In an interview with Dazed Digital, one man tells the story of how his father spent all his family’s money to “invest” in the Beanie Baby craze, and in the end lost $100,000 on the crazy market idea.
Back in late 1993, Ty Warner, Inc. debuted the toy animals. There were originally nine designs of the toys. They flew off the shelves during Christmas season. People vividly remember the early morning rushes on toy and department stores, with shoppers grabbing up every Beanie Baby on the shelf. People would pay store personnel to call them when shipments arrived, or even to hide Beanie Babies in various parts of the store so they could find them the next day when the rush to buy was on. Stores began enforcing a “one per customer” rule on buying the toys.
The reason the toys were so popular was that the Ty company would occasionally “retire” certain designs, which led the public to believe that they would be limited in supply and therefore more valuable. People began to buy them in a sort of “commodities speculation” scheme, where they hoped to resell them to other, slower collectors as prices rose. A “buy-low-sell-high” idea.
The market for Beanie Babies was so hot for a while that counterfeit versions made appearances, which further stoked the speculative nature of the collecting.
For one family, this market idea went too far.
In the interview, promoting a short film about the misadventures, Chris Robinson tell show his father, a former soap opera star, became obsessed with the pursuit.

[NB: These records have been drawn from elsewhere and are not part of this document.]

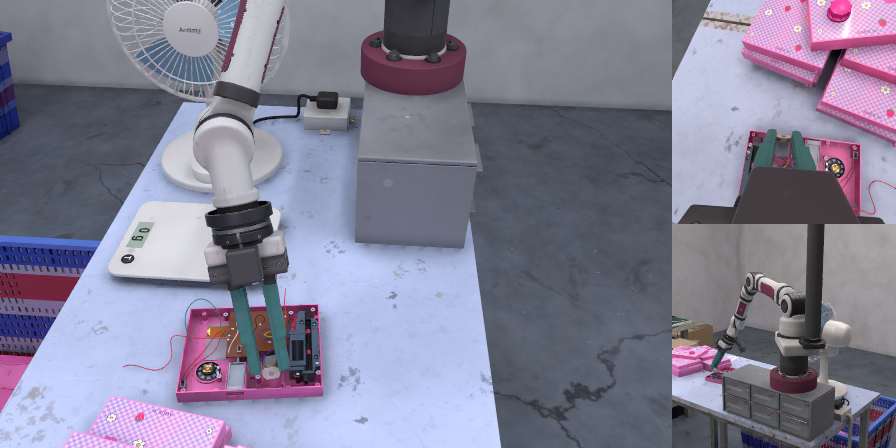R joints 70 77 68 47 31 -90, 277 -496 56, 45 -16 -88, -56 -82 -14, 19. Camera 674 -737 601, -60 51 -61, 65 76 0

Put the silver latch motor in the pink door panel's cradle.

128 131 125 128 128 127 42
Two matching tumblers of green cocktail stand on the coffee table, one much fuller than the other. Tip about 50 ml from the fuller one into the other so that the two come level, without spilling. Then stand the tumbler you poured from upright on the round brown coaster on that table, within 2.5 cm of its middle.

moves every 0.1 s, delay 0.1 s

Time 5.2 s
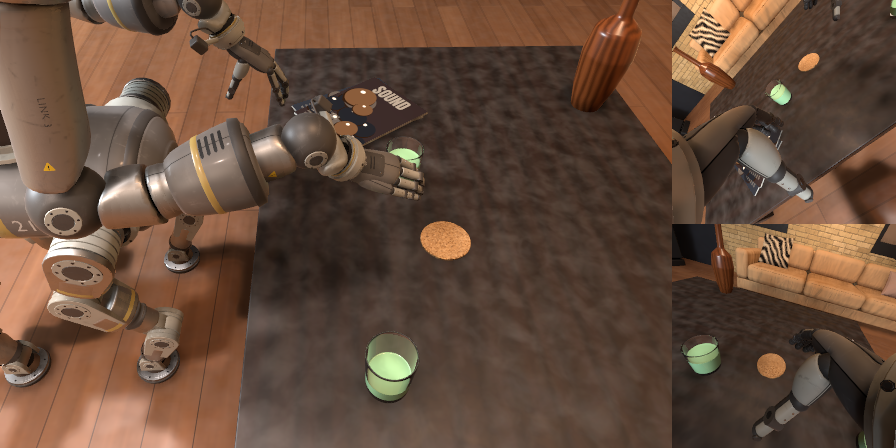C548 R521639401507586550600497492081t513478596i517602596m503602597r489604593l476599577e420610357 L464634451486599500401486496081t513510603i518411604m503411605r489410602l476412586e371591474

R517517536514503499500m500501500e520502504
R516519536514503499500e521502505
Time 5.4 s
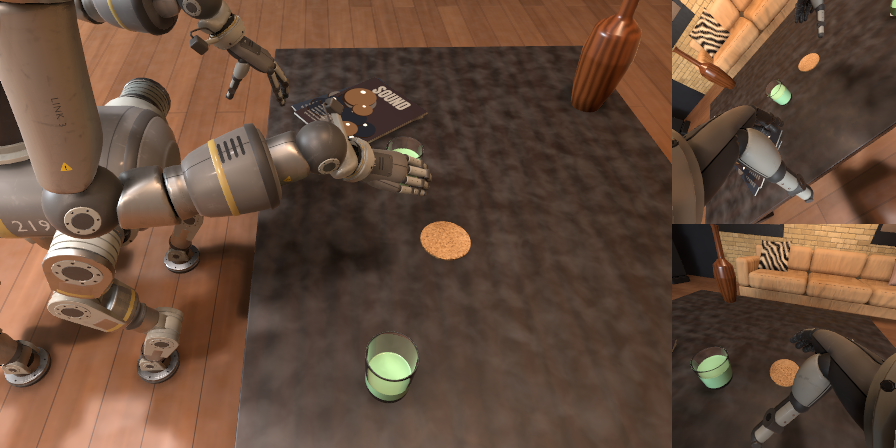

“It became this all-consuming family activity, filling up any free time that wasn’t already earmarked for school or our youth hockey teams. Everyone that was close to us got roped in at some point. Cousins, friends, teammates that were unfortunate enough to carpool with us; if you came into contact with the Robinsons during the Beanie Baby days, you were recruited to buy at least one for the family collection.”
The family went on to collect the smaller version of the toys that came in McDonald’s meals. They had inside information from the Ty company about releases and would stock up heavily on new designs. But as toms point they realized that they did not have a good model for getting a return on their “investment”. Their pie-in-the-sky notions of paying for the kids’ college tuition with returns on Beanie Babies came crashing down.
Robinson says they still have loads of the toys.